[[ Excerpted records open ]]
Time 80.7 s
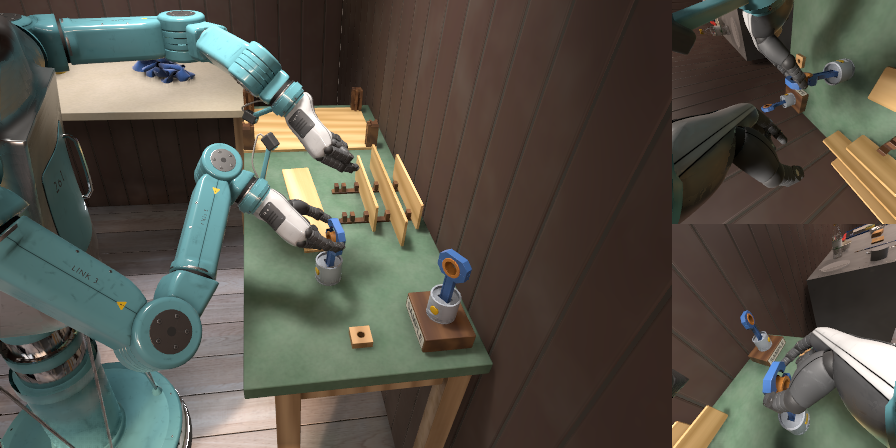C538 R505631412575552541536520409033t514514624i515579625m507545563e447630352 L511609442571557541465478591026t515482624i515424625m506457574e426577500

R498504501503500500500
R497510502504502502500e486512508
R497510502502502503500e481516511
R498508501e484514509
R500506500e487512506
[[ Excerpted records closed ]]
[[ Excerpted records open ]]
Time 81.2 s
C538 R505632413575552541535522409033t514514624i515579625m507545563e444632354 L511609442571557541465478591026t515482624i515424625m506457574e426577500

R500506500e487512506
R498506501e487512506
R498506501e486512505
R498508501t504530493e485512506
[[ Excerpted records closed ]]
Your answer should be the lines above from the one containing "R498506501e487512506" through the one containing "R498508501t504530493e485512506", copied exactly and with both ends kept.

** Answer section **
R498506501e487512506
R498506501e486512505
R498508501t504530493e485512506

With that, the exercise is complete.